PoC repo for reference: GitHub - madhan112007/joplin-embeddings-poc · GitHub

Hello sir,

In my current architecture, the local inference path is restricted to the desktop environment. I am using sqlite-vec (via better-sqlite3) for the vector store and bge-small-en-v1.5 (via @xenova/transformers) for embeddings. Since these rely on Node.js native modules and WASM execution within the Electron environment, they are incompatible with the React Native sandbox used on Android. Currently, only the OpenAI API backend would function on mobile as it relies on standard HTTPS calls.

To help me define the project scope, I have a few questions:

  1. Environment Constraints: Does Joplin’s Android plugin environment provide a React Native-compatible SQLite binding that could support sqlite-vec, or is the sandbox too restricted for native extensions?

  2. Core App Changes: You mentioned that mobile might require PRs to the app itself. Does this imply that supporting embeddings on Android necessitates changes to the core codebase rather than staying strictly within the plugin level?

  3. GSoC Scope: Given the 350-hour limit, would you recommend keeping mobile support out of scope for this project while ensuring the EmbeddingProvider interface is designed to be "mobile-ready" for future integration? Or is mobile functionality considered a high-priority requirement for this GSoC cycle?

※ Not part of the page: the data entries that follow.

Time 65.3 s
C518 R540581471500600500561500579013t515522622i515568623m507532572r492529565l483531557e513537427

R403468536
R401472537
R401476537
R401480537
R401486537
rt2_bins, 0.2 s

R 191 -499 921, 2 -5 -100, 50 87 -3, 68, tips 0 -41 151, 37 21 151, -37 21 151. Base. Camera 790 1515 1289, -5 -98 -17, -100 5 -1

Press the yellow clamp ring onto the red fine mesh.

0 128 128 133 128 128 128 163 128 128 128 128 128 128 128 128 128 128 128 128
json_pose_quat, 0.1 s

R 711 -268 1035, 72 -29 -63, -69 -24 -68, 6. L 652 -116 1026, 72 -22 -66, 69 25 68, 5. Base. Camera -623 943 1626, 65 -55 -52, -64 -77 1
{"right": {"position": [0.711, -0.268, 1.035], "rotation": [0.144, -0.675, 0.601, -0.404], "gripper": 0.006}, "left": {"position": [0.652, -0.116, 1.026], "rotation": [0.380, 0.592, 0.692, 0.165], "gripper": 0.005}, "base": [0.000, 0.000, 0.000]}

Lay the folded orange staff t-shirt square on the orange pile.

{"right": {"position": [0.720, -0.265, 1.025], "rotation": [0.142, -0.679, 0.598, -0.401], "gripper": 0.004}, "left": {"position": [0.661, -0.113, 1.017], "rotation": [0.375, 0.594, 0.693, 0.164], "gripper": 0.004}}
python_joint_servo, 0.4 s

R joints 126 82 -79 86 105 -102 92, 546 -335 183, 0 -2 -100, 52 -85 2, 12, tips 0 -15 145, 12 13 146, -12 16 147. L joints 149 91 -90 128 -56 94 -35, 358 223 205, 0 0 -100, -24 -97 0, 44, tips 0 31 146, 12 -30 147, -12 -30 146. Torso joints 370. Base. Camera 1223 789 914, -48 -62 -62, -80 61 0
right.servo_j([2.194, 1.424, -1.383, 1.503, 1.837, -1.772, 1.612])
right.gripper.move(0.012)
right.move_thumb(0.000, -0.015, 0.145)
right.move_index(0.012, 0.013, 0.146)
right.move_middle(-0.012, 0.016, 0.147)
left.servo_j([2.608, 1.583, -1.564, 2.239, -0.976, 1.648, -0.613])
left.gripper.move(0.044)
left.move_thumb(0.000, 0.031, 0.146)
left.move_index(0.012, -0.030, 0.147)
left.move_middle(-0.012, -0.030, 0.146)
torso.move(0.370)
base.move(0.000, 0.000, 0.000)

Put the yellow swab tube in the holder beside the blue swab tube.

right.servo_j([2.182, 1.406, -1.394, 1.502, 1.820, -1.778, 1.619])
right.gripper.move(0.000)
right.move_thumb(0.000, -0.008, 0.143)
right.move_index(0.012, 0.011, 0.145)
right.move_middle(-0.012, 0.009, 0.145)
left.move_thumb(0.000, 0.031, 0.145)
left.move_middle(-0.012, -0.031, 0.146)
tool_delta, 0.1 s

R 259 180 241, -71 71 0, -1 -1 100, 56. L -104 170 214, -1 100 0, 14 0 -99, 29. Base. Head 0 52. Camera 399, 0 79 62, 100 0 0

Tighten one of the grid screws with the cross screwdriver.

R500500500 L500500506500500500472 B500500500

My goal is to design the abstraction layer correctly now so that we can integrate a mobile-compatible backend later without needing to rearchitect the entire plugin.

The child process approach in your PoC is a practical way to handle the native module constraint.

On your mobile questions: plugins can't spawn child processes, load native extensions, or run WASM reliably on mobile. So the current architecture (child process + better-sqlite3 + Transformers.js) is desktop-only. Local embeddings on mobile would need core app changes to expose the right APIs to plugins. What does work on mobile today is API-based embeddings and generation (just HTTPS calls), and Joplin's built-in search API for keyword retrieval.

Good luck with the submission!

Thank you so much sir! Your guidance was instrumental in helping me structure this proposal. I'm very grateful for your support.